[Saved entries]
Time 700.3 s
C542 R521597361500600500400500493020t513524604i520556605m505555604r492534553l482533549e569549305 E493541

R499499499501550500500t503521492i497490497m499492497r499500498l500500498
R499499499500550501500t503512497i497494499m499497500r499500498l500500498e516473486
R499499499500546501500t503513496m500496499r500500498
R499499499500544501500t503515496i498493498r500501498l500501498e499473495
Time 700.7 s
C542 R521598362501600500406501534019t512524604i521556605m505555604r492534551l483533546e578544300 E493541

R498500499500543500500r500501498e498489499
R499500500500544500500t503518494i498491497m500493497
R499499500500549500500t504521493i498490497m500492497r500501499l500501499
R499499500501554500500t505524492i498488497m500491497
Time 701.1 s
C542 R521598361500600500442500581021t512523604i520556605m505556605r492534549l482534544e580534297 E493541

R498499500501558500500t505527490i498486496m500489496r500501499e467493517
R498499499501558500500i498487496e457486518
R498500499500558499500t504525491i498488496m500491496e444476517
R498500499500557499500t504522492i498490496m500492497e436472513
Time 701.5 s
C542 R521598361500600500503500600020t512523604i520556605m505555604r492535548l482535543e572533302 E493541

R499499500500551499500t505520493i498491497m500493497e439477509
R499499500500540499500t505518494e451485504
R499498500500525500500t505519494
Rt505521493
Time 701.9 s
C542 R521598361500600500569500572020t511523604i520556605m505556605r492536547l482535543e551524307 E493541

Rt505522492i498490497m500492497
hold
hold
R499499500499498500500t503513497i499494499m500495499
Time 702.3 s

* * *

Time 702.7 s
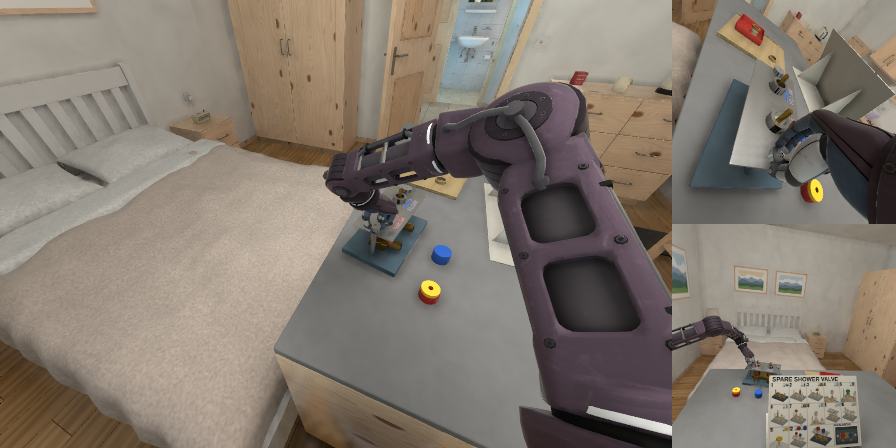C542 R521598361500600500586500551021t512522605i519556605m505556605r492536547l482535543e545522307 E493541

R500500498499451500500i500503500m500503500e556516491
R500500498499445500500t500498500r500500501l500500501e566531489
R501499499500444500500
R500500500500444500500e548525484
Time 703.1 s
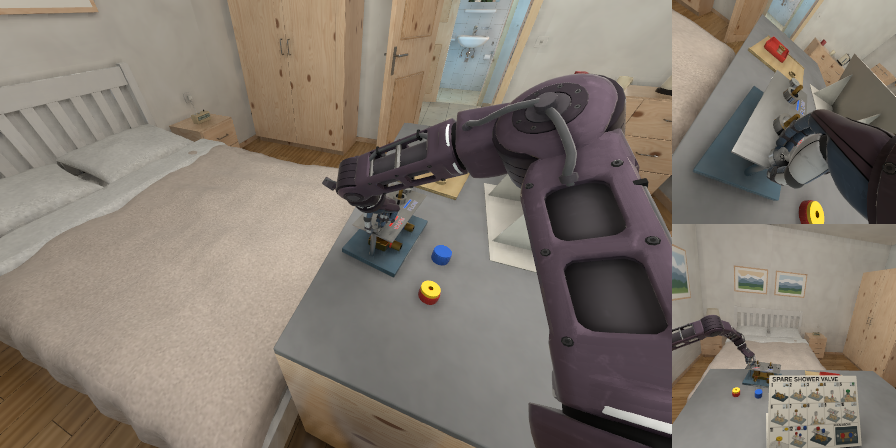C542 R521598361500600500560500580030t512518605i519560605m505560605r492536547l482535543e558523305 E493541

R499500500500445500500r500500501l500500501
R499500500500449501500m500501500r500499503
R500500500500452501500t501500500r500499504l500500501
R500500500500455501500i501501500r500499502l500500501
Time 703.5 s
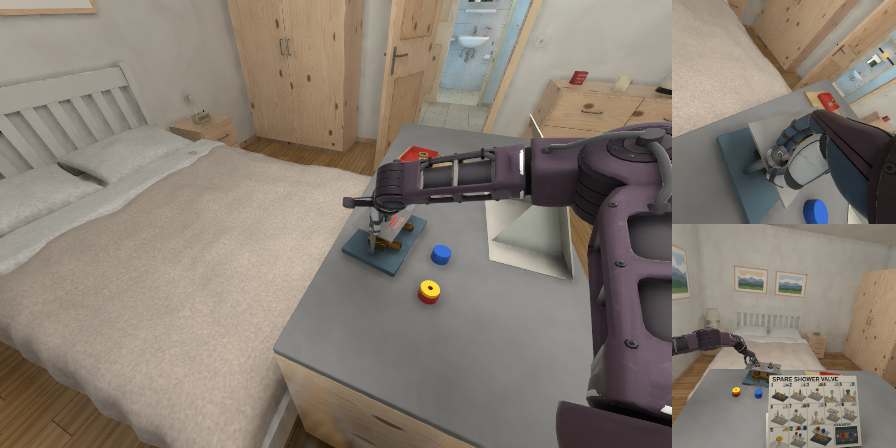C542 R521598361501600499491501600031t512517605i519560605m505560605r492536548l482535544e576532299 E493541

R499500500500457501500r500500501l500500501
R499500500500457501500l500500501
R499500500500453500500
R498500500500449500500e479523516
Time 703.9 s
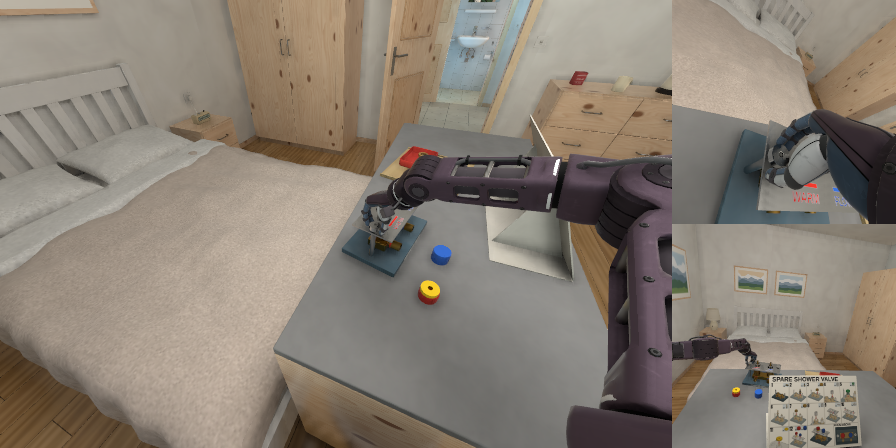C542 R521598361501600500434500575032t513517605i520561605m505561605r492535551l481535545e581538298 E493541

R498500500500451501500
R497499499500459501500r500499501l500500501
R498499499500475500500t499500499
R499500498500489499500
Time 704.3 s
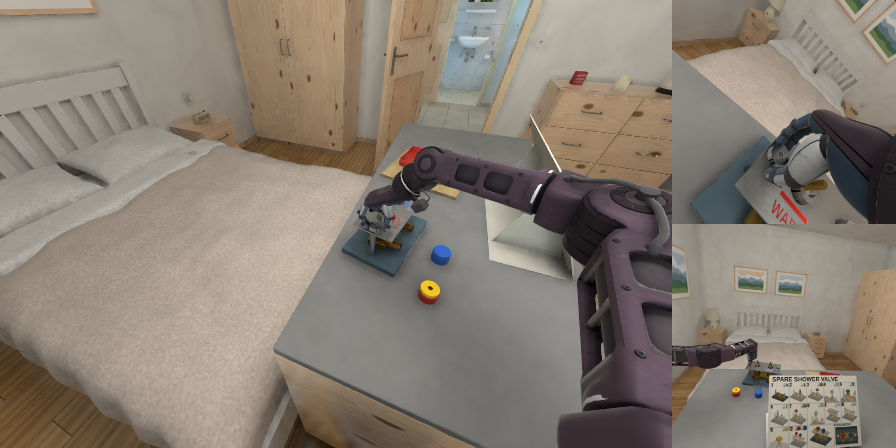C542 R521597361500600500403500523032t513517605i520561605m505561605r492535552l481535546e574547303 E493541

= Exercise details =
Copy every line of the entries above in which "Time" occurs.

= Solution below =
Time 700.3 s
Time 700.7 s
Time 701.1 s
Time 701.5 s
Time 701.9 s
Time 702.3 s
Time 702.7 s
Time 703.1 s
Time 703.5 s
Time 703.9 s
Time 704.3 s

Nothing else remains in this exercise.